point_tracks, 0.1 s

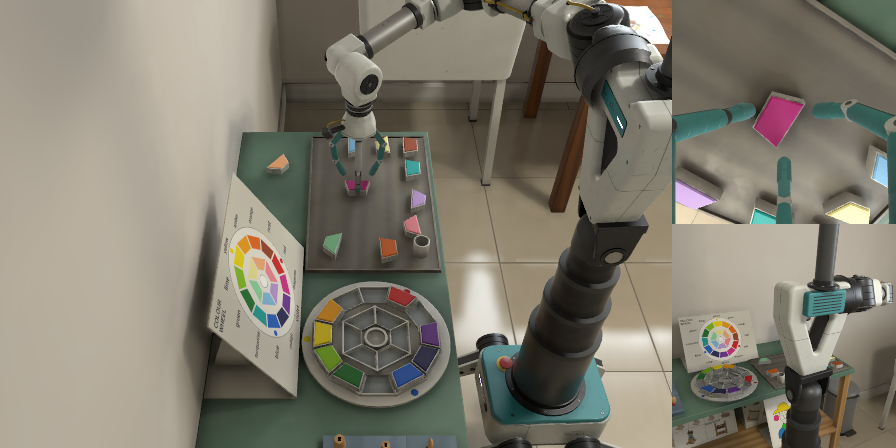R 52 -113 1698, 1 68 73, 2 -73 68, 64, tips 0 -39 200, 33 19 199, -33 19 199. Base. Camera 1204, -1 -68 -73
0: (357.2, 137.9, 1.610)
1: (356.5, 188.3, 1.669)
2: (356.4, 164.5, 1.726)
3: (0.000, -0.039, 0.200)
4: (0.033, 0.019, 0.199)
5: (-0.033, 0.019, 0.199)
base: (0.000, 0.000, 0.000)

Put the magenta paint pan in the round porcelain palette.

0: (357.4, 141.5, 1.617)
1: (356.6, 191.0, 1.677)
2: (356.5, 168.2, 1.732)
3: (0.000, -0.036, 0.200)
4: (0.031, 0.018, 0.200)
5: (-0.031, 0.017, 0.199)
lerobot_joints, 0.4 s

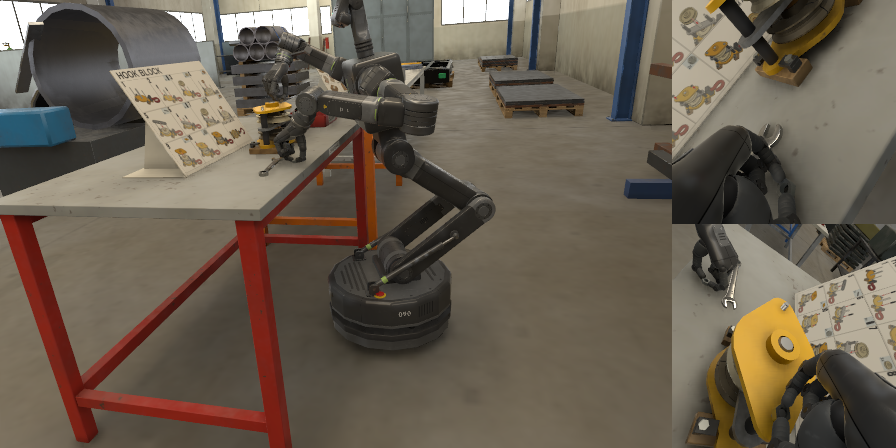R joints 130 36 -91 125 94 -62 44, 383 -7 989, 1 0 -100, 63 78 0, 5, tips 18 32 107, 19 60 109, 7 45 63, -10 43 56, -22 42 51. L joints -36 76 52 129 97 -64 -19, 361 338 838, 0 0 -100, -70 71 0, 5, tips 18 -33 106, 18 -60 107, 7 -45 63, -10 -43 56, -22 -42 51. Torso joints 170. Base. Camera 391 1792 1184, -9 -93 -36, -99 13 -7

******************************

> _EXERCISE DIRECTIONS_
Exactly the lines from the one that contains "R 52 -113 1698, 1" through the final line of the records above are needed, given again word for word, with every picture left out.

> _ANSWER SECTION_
R 52 -113 1698, 1 68 73, 2 -73 68, 64, tips 0 -39 200, 33 19 199, -33 19 199. Base. Camera 1204, -1 -68 -73
0: (357.2, 137.9, 1.610)
1: (356.5, 188.3, 1.669)
2: (356.4, 164.5, 1.726)
3: (0.000, -0.039, 0.200)
4: (0.033, 0.019, 0.199)
5: (-0.033, 0.019, 0.199)
base: (0.000, 0.000, 0.000)

Put the magenta paint pan in the round porcelain palette.

0: (357.4, 141.5, 1.617)
1: (356.6, 191.0, 1.677)
2: (356.5, 168.2, 1.732)
3: (0.000, -0.036, 0.200)
4: (0.031, 0.018, 0.200)
5: (-0.031, 0.017, 0.199)
lerobot_joints, 0.4 s

R joints 130 36 -91 125 94 -62 44, 383 -7 989, 1 0 -100, 63 78 0, 5, tips 18 32 107, 19 60 109, 7 45 63, -10 43 56, -22 42 51. L joints -36 76 52 129 97 -64 -19, 361 338 838, 0 0 -100, -70 71 0, 5, tips 18 -33 106, 18 -60 107, 7 -45 63, -10 -43 56, -22 -42 51. Torso joints 170. Base. Camera 391 1792 1184, -9 -93 -36, -99 13 -7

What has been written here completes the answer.